AMD64 still has a lot of baggage, but modern compilers generally aren’t going to issue instructions that do not perform well on modern processors, so a lot of the baggage is just sitting in microcode and never used unless you run some really old code. I suspect that a lot of AMD64 and ARM instruction streams would actually look very similar due to AMD64 compilers using the highest performance instructions to get the job done.
Actually, this cannot be any farther from the truth.
As others have said, Windows and Linux, in general are shipped with very generic libraries to cover a wide gamut of processors from much more than 10 years ago.
The compiler, although it can emit code for newer processors, is however being used to target the lowest common denominator.
AMD and Intel are generally very slow to update compilers because the old code would run on the new processors no problem.
This is one of many reasons many companies would be running their own distro so that they can extract performance out of their machines in their data centers.
Look at OpenSSL, if you want top performance on a modern machine you need to recompile so that you can take benefit of AES instructions on new processors.
Look at Linux netfilter, if you want orders of magnitude gain in performance you recompile with AVX.
This is what we do and I am certain most other big companies do.
If you use some infrastructure from Azure, They have their own distro. They are not using some generic Ubuntu distro, even though if you wish you could still do.
Windows is nerfed on a next level, you cannot recompile it and you are at the mercy of Microsoft.
If you look at Android, the OEM compiles the system libraries and the kernel using highly tuned options and extract best performance out of the processor because they own the HW and the SW.
During OTA the /boot, /vendor are always updated by OEM which means best case performance. AOSP updates are also compiled by OEM and delivered via OTA to update the /system
Apps made by third party are java based and are not influenced by the compiler options.

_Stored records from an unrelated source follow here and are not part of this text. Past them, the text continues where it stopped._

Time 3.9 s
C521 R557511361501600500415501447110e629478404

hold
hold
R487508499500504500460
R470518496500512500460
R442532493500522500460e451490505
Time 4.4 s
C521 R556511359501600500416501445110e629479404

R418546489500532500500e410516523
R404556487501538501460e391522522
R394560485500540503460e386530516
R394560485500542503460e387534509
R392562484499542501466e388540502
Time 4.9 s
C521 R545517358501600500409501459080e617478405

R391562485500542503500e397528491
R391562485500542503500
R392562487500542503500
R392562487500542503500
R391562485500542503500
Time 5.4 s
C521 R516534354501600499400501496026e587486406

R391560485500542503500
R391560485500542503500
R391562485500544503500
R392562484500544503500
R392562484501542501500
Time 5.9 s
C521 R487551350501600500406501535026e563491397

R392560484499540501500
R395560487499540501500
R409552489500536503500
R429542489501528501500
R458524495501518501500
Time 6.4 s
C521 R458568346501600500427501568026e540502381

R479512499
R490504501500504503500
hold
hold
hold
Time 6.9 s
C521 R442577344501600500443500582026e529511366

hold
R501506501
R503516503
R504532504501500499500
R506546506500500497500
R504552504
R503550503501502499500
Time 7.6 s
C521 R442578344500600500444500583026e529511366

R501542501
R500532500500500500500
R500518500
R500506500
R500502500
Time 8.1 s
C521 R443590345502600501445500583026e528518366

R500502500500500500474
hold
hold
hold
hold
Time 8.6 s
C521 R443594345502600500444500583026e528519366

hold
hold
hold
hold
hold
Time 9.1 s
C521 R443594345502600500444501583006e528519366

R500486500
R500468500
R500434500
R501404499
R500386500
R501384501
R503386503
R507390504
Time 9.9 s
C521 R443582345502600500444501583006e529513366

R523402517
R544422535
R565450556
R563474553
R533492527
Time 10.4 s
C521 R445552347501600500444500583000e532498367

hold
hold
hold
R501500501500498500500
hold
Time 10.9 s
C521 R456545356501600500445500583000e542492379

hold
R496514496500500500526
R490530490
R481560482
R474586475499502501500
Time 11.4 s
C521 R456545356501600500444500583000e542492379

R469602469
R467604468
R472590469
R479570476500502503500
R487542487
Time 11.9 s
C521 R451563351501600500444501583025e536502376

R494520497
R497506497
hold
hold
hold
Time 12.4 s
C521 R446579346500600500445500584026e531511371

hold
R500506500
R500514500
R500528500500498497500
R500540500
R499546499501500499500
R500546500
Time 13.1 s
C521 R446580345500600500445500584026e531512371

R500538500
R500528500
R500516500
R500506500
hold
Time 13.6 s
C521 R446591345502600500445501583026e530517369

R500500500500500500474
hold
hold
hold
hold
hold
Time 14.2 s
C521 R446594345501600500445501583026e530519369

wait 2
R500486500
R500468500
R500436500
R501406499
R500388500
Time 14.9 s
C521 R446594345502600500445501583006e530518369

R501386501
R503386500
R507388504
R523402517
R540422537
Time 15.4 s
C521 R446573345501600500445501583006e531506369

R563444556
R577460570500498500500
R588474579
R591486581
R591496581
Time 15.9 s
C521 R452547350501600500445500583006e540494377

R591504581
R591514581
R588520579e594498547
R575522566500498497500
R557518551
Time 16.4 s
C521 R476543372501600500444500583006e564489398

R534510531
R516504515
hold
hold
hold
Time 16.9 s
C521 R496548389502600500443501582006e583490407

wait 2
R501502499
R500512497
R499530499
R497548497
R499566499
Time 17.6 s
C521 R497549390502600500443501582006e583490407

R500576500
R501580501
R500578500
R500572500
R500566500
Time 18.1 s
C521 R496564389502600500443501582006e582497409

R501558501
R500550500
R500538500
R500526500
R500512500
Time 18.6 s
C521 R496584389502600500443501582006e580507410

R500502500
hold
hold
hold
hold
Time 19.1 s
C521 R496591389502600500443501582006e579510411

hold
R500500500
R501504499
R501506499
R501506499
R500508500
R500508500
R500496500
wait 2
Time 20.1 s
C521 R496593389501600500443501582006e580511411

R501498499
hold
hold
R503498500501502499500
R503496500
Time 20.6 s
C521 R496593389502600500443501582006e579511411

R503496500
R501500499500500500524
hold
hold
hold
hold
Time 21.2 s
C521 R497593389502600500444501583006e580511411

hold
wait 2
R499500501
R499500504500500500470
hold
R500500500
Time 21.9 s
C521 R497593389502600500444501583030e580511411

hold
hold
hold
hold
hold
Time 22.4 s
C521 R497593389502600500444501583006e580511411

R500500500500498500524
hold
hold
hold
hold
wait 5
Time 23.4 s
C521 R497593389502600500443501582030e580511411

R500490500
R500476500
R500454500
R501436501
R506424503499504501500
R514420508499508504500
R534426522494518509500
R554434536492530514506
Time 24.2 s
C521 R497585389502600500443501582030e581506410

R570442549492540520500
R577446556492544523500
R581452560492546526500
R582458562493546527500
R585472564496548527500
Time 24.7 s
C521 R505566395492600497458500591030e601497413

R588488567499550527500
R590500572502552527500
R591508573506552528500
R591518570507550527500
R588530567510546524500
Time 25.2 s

You can bet Apple does the same. I would even go far as to suggest they would not mind nerfing old HW in order to support current products.
.NET 6 has a chance of redeeming itself if the AOT can JIT the IL code to match the native arch, but thats probably stretching it a bit too far. But nevertheless I am excited about .NET 6 AOT.
MS has to make a new OS every few years and set the minimum requirements. But then again that has never been the MO for both Windows and Linux.